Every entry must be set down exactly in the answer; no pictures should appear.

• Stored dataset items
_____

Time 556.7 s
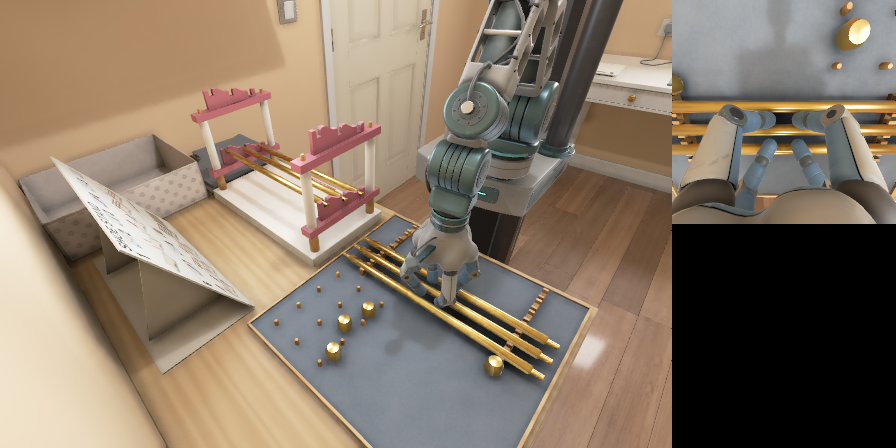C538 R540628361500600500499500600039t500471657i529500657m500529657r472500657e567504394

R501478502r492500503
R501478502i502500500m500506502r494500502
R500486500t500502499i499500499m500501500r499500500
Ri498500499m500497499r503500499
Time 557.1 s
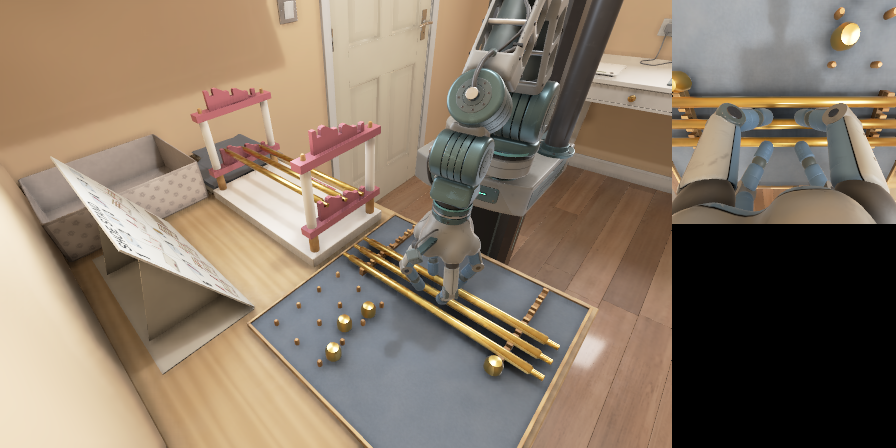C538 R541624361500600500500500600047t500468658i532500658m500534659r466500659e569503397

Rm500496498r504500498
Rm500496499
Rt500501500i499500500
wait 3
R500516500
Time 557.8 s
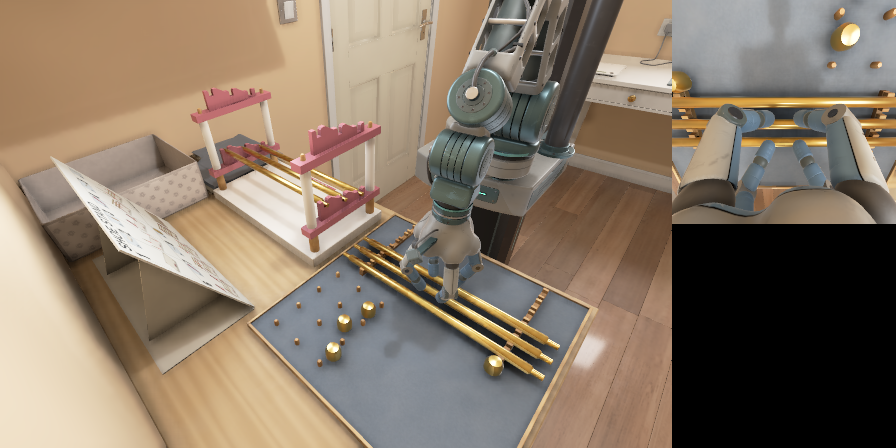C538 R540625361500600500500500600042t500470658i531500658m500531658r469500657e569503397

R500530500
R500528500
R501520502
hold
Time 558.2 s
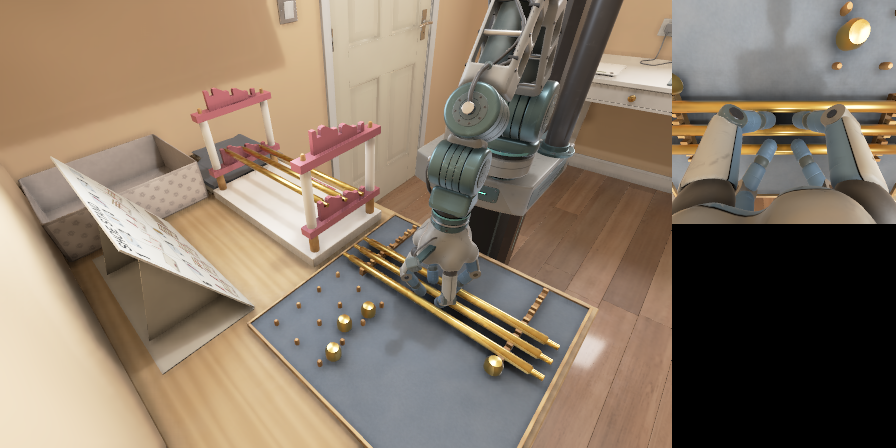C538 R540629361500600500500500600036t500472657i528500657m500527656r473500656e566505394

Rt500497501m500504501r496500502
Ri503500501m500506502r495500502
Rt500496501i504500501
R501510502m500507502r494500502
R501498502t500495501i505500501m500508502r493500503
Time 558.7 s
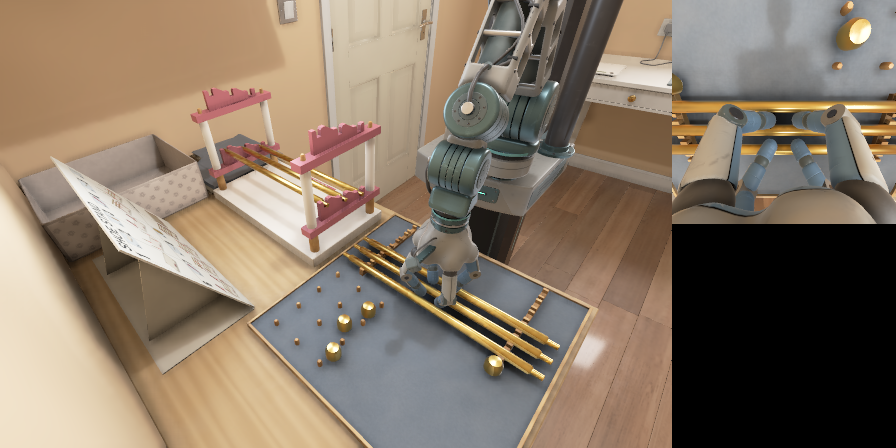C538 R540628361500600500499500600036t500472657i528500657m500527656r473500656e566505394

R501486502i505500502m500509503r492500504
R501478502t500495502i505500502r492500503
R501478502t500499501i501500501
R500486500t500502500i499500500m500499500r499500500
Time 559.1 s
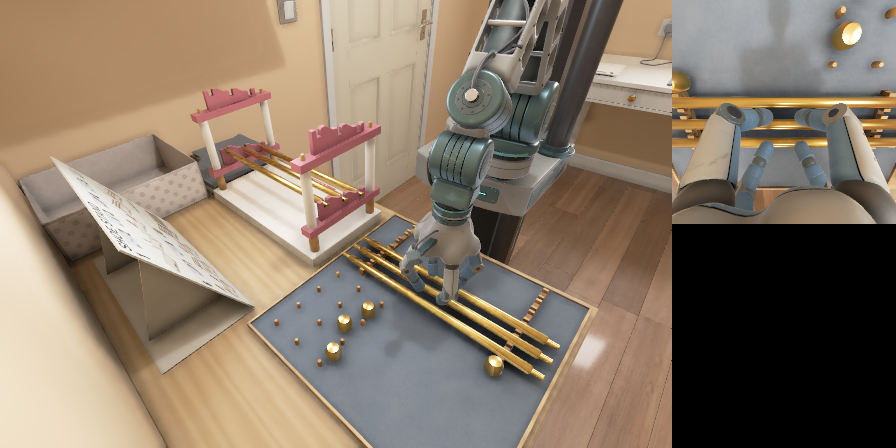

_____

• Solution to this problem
Time 556.7 s
C538 R540628361500600500499500600039t500471657i529500657m500529657r472500657e567504394

R501478502r492500503
R501478502i502500500m500506502r494500502
R500486500t500502499i499500499m500501500r499500500
Ri498500499m500497499r503500499
Time 557.1 s
C538 R541624361500600500500500600047t500468658i532500658m500534659r466500659e569503397

Rm500496498r504500498
Rm500496499
Rt500501500i499500500
wait 3
R500516500
Time 557.8 s
C538 R540625361500600500500500600042t500470658i531500658m500531658r469500657e569503397

R500530500
R500528500
R501520502
hold
Time 558.2 s
C538 R540629361500600500500500600036t500472657i528500657m500527656r473500656e566505394

Rt500497501m500504501r496500502
Ri503500501m500506502r495500502
Rt500496501i504500501
R501510502m500507502r494500502
R501498502t500495501i505500501m500508502r493500503
Time 558.7 s
C538 R540628361500600500499500600036t500472657i528500657m500527656r473500656e566505394

R501486502i505500502m500509503r492500504
R501478502t500495502i505500502r492500503
R501478502t500499501i501500501
R500486500t500502500i499500500m500499500r499500500
Time 559.1 s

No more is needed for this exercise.